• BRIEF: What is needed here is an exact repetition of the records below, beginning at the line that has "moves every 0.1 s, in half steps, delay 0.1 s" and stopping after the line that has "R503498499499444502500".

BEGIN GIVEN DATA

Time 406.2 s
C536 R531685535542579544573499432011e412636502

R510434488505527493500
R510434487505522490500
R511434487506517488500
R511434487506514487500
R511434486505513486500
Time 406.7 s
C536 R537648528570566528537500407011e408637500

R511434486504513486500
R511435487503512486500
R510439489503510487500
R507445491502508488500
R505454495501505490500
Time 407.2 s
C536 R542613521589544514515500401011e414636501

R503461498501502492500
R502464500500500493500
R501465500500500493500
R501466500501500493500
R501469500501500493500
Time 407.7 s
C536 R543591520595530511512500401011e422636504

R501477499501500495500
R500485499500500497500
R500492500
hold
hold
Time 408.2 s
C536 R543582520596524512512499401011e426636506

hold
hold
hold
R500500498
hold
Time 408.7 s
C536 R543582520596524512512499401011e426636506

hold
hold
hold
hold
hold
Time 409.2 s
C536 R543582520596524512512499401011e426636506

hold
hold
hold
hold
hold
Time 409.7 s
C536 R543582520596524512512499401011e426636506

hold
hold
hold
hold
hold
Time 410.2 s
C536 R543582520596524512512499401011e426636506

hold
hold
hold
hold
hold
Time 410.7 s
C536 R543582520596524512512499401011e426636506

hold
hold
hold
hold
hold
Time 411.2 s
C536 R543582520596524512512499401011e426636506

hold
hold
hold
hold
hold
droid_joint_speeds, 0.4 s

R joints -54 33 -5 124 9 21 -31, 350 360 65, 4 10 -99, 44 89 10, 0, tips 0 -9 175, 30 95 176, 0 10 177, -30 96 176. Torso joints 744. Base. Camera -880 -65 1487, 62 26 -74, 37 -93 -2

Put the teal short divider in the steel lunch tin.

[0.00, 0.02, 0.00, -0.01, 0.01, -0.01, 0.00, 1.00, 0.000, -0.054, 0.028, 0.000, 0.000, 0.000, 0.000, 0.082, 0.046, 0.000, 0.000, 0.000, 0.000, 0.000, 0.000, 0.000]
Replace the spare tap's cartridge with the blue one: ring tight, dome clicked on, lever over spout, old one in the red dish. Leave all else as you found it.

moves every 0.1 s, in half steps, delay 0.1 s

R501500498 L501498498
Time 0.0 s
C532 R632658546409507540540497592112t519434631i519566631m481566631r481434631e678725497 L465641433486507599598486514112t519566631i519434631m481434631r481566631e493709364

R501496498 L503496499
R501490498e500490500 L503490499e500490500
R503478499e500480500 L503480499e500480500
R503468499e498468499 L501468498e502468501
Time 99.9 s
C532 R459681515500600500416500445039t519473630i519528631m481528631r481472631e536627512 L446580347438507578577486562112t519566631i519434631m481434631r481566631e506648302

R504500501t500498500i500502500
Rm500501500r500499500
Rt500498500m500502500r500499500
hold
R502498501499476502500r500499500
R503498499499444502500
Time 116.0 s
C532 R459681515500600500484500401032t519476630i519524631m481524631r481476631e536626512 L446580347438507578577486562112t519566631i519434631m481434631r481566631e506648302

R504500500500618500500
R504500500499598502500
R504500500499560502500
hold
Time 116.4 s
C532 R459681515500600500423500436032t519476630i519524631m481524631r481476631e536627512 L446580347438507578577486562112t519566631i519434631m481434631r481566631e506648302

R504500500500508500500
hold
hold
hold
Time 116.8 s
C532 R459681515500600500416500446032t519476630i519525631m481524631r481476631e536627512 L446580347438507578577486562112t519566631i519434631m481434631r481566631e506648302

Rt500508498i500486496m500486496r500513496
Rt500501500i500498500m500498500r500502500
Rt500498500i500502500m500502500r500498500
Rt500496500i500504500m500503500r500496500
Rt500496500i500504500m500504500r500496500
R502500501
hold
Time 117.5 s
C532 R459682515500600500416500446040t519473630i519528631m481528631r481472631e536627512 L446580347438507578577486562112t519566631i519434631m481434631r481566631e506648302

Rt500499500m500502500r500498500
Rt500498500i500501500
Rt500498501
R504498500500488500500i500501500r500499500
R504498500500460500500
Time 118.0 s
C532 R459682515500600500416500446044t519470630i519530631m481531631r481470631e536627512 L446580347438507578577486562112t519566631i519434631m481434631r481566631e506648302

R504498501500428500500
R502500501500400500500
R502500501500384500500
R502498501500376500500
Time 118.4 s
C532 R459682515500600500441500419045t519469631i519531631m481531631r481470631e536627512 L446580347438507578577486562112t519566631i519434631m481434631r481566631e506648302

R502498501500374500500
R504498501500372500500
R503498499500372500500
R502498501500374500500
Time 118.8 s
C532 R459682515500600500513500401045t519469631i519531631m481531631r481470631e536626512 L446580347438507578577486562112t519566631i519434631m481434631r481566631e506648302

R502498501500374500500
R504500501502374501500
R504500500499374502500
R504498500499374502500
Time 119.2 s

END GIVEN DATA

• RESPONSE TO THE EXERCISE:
moves every 0.1 s, in half steps, delay 0.1 s

R501500498 L501498498
Time 0.0 s
C532 R632658546409507540540497592112t519434631i519566631m481566631r481434631e678725497 L465641433486507599598486514112t519566631i519434631m481434631r481566631e493709364

R501496498 L503496499
R501490498e500490500 L503490499e500490500
R503478499e500480500 L503480499e500480500
R503468499e498468499 L501468498e502468501
Time 99.9 s
C532 R459681515500600500416500445039t519473630i519528631m481528631r481472631e536627512 L446580347438507578577486562112t519566631i519434631m481434631r481566631e506648302

R504500501t500498500i500502500
Rm500501500r500499500
Rt500498500m500502500r500499500
hold
R502498501499476502500r500499500
R503498499499444502500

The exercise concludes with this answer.